In 1968, the 78-room Jolly Beach hotel was founded. It was eventually acquired by Swiss businessman Alfred Erhart in the 1970s who built an adjacent 384-room extension, becoming the largest hotel on the island. Erhart is considered the pioneer of development in the area. Immediately before the development of the area in the 1980s, Jolly Harbour was a marine habitat often used for duck hunting by nearby residents in the winter. Small vessels would often shelter in the area during hurricanes and it was an important area for fisheries. When development began, resources were initially focused on exterminating the mosquitos that annoyed the hotel's guests, however, it quickly evolved into a US$400 million development that resulted in land reclamation and the destruction of the mangroves. Important infrastructure was built, as well as a casino and many of the neighbourhood's modern-day facilities. Many were skeptical about the development due to its environmental impact and hurricane risks.

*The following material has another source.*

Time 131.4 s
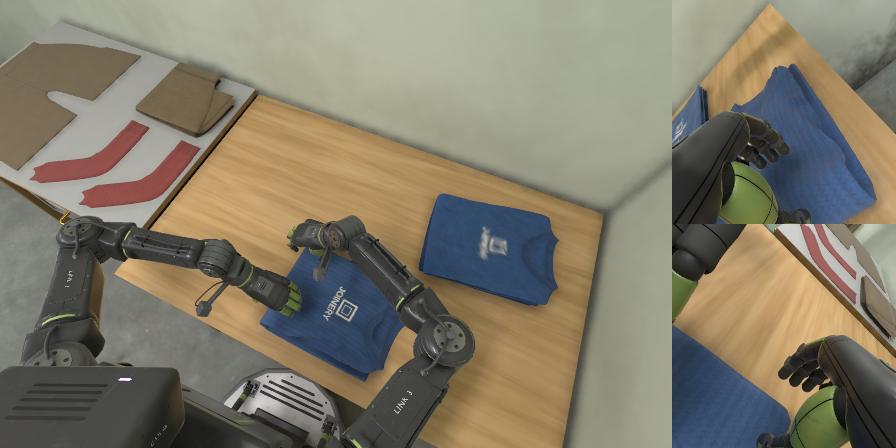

Like the rest of Antigua, Jolly Harbour was severely impacted by the COVID-19 pandemic. By July 2022, the original Jolly Beach hotel was in disrepair and many former employees joined together to demand over XCD$7 million in severance payments.

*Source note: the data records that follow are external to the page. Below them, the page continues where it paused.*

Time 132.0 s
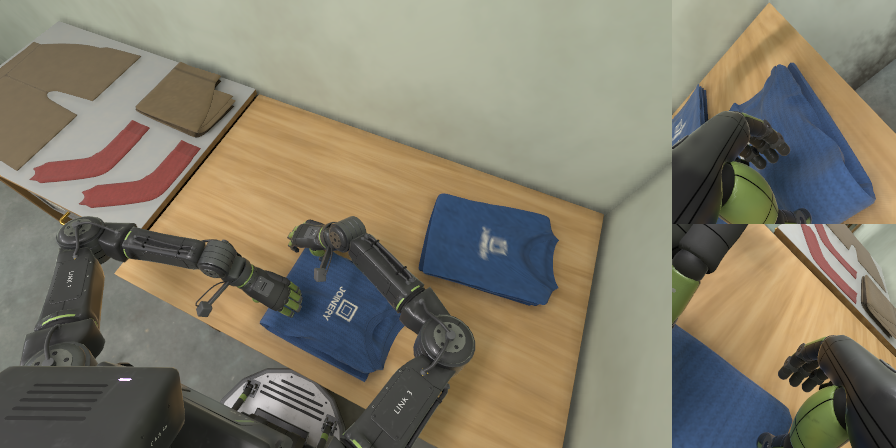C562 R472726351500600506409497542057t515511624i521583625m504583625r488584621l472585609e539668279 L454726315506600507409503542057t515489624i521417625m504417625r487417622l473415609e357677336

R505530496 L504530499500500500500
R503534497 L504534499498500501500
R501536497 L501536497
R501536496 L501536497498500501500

The development was owned by Caribbean Developments (Antigua) Limited (CDAL) for most of its history. The company managed real estate and shared facilities until it was acquired in 2024 by Sabana Holdings.

In late 2024, the casino, which had sat abandoned for several years, was demolished to make way for a shopping centre. After intervention from the government, the Jolly Beach hotel was reopened in December 2022.

==Economy==
The marina and commercial activity are a major draw for tourists, with Jolly Harbour having shops, bars, restaurants, a golf-course and a boatyard. The marina complex was developed on land that was previously a swamp and beach. The marina is dominated by the casino building, which has laid abandoned for many years. The area is a popular location for expats to buy property as there is also a gated community. The neighbourhood has an Epicurean location. Jolly Harbour is the sole port of entry on Antigua's southwest coast and immigration services are provided at a yellow building in the marina.

== Demographics ==
In 2011, Jolly Harbour was composed of three enumeration districts with a combined population of 403. Jolly Harbour is one of the most ethnically diverse areas in the country, with Africans (50.79%), whites (36.91%), other mixed (4.97%), mixed black/white (1.83%), other (1.83%), East Indians (1.57%), Hispanic people (1.05%), Syrian or Lebanese (0.79%), and unknown (0.26%). Only 46.60% of the population was born in Antigua and Barbuda, with the remainder being born in locations such as the United Kingdom (12.83%), 'other European countries' (10.21%), Jamaica (4.97%), the United States (4.71%), Canada (4.71%), and Guyana (3.14%). Religious trends slightly deviated from the rest of the country, although the majority of the population are Protestant Christians, with the largest religious groups in the village including Roman Catholics (19.63%), Anglicans (18.06%), irreligious people (11.78%), and Methodists (9.95%).

== Features ==
There are several important locations in the development. In the main commercial area, there is a shopping mall that contains restaurants, real estate services, and ticketing offices for tours. There are also suppliers for boats and fishers such as Budget Marine. Near the Epicurean supermarket, there is a community swimming pool and tennis and pickleball courts. Other than the Jolly Beach resort, there is also the Cocos Hotel immediately outside of the development and the Jolly Castle hotel.